Nasza Loteria SR - pasek na kartach artykułów

Teraz kierunek Ukraina

Marcin Ciania [email protected]
W ubiegłym roku transport darów trafił na Litwę. Członkowie Stowarzyszenia i sympatycy byli m.in. w Zułowie, miejscu urodzenia marszałka Józefa Piłsudskiego.
W ubiegłym roku transport darów trafił na Litwę. Członkowie Stowarzyszenia i sympatycy byli m.in. w Zułowie, miejscu urodzenia marszałka Józefa Piłsudskiego. SPPzW
Koszalińskie Stowarzyszenie Pomocy Polakom ze Wschodu organizuje kolejny transport darów na Wschód.
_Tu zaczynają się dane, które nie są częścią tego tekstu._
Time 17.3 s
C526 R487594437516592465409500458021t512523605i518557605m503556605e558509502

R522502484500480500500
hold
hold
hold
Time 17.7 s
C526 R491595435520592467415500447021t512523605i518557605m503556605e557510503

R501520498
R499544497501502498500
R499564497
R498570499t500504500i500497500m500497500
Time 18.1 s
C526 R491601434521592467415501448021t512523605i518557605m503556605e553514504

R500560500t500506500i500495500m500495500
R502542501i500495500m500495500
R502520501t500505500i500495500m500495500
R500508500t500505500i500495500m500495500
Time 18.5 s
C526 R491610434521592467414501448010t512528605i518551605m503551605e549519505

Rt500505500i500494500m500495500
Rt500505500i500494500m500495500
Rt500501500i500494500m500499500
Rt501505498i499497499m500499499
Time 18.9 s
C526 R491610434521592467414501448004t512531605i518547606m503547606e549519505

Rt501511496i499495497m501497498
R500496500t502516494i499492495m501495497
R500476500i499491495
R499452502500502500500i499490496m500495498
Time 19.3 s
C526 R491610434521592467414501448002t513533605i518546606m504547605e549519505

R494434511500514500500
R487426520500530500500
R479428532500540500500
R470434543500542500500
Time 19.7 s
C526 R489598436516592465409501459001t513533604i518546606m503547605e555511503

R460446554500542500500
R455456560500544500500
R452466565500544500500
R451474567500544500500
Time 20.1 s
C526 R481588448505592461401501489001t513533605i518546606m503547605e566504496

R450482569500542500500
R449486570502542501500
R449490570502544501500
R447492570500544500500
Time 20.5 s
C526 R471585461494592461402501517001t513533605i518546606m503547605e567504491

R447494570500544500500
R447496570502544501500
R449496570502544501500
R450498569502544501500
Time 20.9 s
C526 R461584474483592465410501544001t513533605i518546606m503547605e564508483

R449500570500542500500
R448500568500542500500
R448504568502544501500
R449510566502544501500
- O Ukrainie myśleliśmy od dawna, jednak zawsze natrafialiśmy na opór urzędników. W końcu jednak się udało, jedziemy - cieszy się Zygmunt Czapla, prezes Stowarzyszenia. - Nasz konsulat we Lwowie na pytanie, gdzie możemy jechać z darami, wskazał kilka placówek. Pojedziemy więc do dwóch, może trzech szkół w powiecie Sambor w obwodzie lwowskim. - Pierwsza ze szkół działa w Łanowicach, liczącej około 600 mieszkańców wsi. To polska czteroklasowa szkoła, w której uczy się ponad 40 uczniów. Równolegle działa tu polskie przedszkole dla 25 maluchów. Szkoła przyporządkowana jest do ogólnokształcącej ukraińskiej szkoły w Pianowicach, tu również trafią członkowie Stowarzyszenia.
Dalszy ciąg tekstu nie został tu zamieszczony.